Am meisten Angst hatte ich vor der Leere danach. Alles war leichter zu ertragen , als diese, sogar der schmerz war mir lieber.
Ich konnte mir nach all der langen Zeit gar nicht mehr vorstellen, dass ich noch einmal etwas anderes empfinden könnte.,wöllte.
Etwas anderes ist nicht in Sicht, nichts .Nichts, was mich auch nur ansatzweise so erfüllt , wie jenes.
Ich atme ein und aus, schlafe immermal schon wieder eine Nacht durch, kümmere mich wieder um meinen Garten und beginne die Nebenschäden, die meine Geschichte in meinem Leben verursacht hat, zu beheben.
Es geht mir vergleichsweise gut. Dienstags und donnerstags  abends sehe ich ihn.  Wir sprechen kein Wort miteinander. Unsere Blicke kreuzen sich höchstens Bruchteile von Sekunden, aber ich sauge diese Momente auf  uns sie werden mir zu einer Ewigkeit. Sie sind alles, was ich von und mit ihm hab.
Seine Fenster zum Hof standen zum Lüften  offen, sein Auto vor der Tür. Zu wissen, ER ist da, ich gehe an seinem Haus vorbei. Heute hätte ich wie jeden Montag früh bei ihm sein können, aber ich verzichte, damit wir genügend Abstand behalten, damit das alles nicht noch einmal zu viel wird.
Inzwischen habe ich keine Schmerzen mehr, wenn ich an ihn denke, aber ich denke an ihn, jeden, jeden , jeden Tag.

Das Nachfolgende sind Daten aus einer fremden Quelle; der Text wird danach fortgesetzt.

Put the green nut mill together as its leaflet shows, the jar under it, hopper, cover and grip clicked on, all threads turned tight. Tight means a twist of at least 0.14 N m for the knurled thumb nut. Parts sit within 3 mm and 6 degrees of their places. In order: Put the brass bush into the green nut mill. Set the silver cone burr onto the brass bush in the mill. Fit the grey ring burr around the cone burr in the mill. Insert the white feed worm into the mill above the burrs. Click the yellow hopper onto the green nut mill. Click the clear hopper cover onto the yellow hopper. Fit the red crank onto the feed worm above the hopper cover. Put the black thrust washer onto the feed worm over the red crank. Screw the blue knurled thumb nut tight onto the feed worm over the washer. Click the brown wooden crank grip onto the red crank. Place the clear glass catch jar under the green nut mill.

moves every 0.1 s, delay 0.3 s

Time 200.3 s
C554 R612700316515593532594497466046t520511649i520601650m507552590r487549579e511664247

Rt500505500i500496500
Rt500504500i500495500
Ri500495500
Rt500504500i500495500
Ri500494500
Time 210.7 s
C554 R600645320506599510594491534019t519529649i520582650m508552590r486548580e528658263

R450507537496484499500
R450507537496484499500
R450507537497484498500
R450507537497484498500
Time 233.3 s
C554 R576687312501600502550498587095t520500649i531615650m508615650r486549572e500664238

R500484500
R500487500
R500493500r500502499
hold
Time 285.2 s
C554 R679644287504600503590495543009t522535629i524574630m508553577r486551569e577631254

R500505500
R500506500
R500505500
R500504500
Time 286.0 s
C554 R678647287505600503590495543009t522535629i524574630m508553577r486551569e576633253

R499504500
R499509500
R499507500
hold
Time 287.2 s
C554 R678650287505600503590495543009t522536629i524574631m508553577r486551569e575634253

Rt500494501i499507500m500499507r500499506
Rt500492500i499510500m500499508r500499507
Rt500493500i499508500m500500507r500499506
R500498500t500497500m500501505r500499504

Wenigstens begegnet er mir freundlich, ich hab sogar das Gefühl, mit Respekt. Endlich. Das war ein sehr weiter Weg.
Tom sitzt mit der Walze auf dem Schuhof.Jeder, der irgendwas mit ihm unternimmt ist besser als das Nichts, welches ihn umfängt, wenn er alleine ist. Als ich soeben mit ihm telefonierte , hörte ich ihr lautes Lachen im Hintergrund. Sie erschafft immer wieder diese Welt des Lachens, einer unnachahmlich heiteren Lebensfreude.
Der Preis ist hoch,den die bezahlen, die sich darauf einlassen.
Ich vermisse sie. Ich vermisse die unbeschwerte Heiterkeit, diese Gabe, den Augenblick vollends genießen zu können, ohne sich über irgendwas Sorgen zu machen. Sie ist aber eben auch die Walze, die am Ende alles zerstört, was ihr in die Hände gerät: Menschen, Gefühle, Liebe und Vertrauen. Man muss sich entscheiden, oder es verstehen, sie ausschließlich sehr, sehr dosiert zu genießen.

Freitag, 20. Mai 2011

Freitag,20.5.2011,11:07

Sah IHN, als ich heut zur Arbeit fuhr. Er war wohl auf dem Weg, für sich und seine Freundin Brötchen zu holen. Ich erkannte ihn so verschlafen nicht in der ersten Sekunde, doch dann traf mich sein Blick: freundlich, zugewandt und meine Augen weiteten sich aufgeregt, wie immer, wenn ich ihn sehe.Ich hätte ihm entgegenlaufen wollen, ihn freundlich anlächenl, stattdessen schaute ich weg.
Es gut werden zu lassen, darum hatte ER sich in den letzten Wochen bemüht. Ich bin es, die dazu scheinbar immernoch nicht in der lage ist, obgleich ich mir das doch so sehr wünsche.
Ich bin ihm dankbar. Besser gehts eben nicht.